After a heated debate on Wednesday in the European Parliament in Strasbourg, MEPs voted by 418 to 218 in favour of legislation that tightens up the rules on failed asylum seekers and streamlines the deportation process.
The legislation contains provisions to force third-country nationals with a return decision to cooperate with the authorities and leave EU territory; the possibility of detention to prevent absconding; the removal to non-EU territory, including “return hubs”; and stricter rules for those who pose a security risk.
Removing irregular migrants with no right to remain has been a long-standing problem for EU countries. In 2025, the return rate was only 28 per cent, according to the European Commission, and this was still the highest return rate of the previous 10 years.
“With the Migration Pact [which came into effect in June] we secured the front door; today we secured the back door. The final piece of the European migration system is now in place,” Malik Azmani, a Dutch MEP rapporteur on the Returns regulation, told a press conference.
Today’s legislation, together with EU Pact on Migration and Asylum, is a response by European institutions and member states to growing concerns about the pace of migration to the bloc among EU citizens, who consistently rank it among their top priorities and support a common European policy on migration and asylum.
Though the rate of irregular migrants crossing Europe’s borders has been falling since 2021 – data from Frontex, the European Border and Coast Guard Agency, show that such arrivals fell by 26 per cent in 2025 to almost 178,000, less than half that in 2023 – asylum claims in 2023 and 2024 still reached over a million each year.
The legislation was also in part a response by the European Commission to the rightward shift of the EU’s parliament following the last European elections in 2014. This divide was reflected in the response to the vote, which was cheered by MEPs of the right-leaning party groupings like Patriots For Europe and the European Conservatives and Reformists Group, but greeted with shouts of “shame on you” by MEPs from left-leaning parties.
“This regulation tells everybody that it is us and not the smugglers deciding who can stay in the European Union and who must leave,” said Magnus Brunner, the EU’s commissioner for migration.

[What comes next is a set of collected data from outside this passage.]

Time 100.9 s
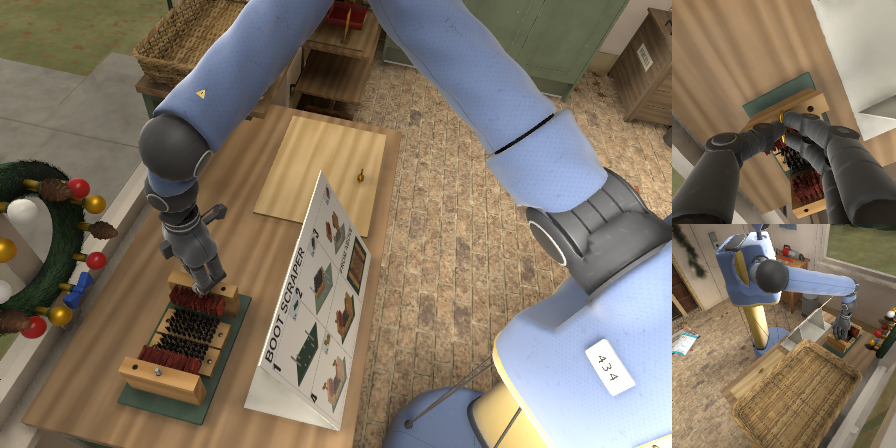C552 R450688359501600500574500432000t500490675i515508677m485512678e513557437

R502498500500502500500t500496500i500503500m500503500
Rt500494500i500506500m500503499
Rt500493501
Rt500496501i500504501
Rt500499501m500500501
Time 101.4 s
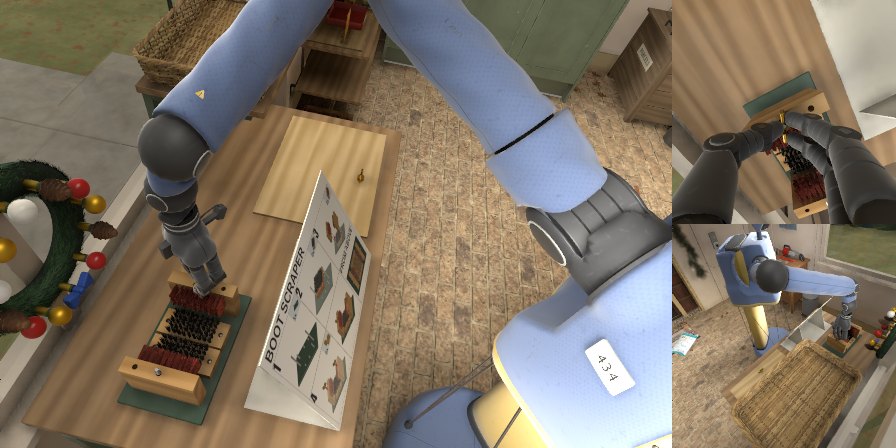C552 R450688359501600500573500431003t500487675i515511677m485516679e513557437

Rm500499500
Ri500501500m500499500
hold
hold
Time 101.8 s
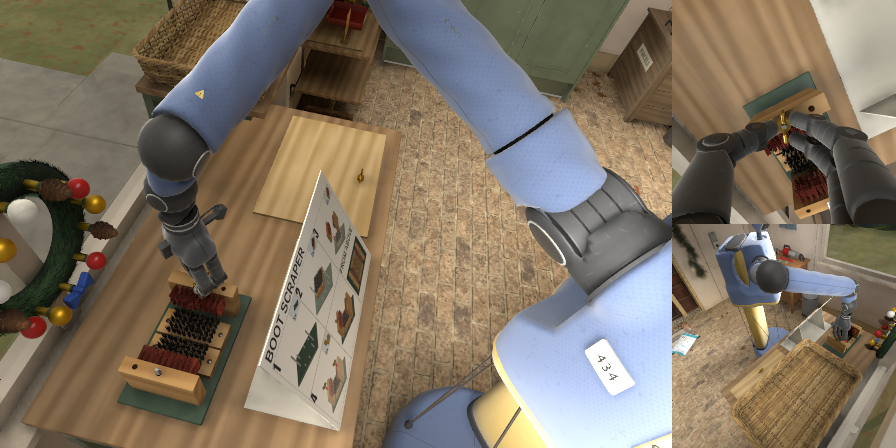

The idea of setting up deportation centres outside the bloc, once a fringe idea, is a central piece of today’s legislation and such “return hubs’ are being actively looked at by countries such as Denmark, Austria, Greece and Germany.
“Our goal is to conclude the first agreements for the creation of these structures in 2026, so that they are operational from 2027,” Kyriakos Mitsotakis, the Greek prime minister said on Sunday.
While seen by supporters as an important deterrent to migrants looking to illegally enter EU countries, the centres are controversial and have a poor track record of success. The Rwanda scheme of the previous Conservative government in the UK never got off the ground, while Italian-run facilities to process migrants in Albania have faced multiple legal challenges.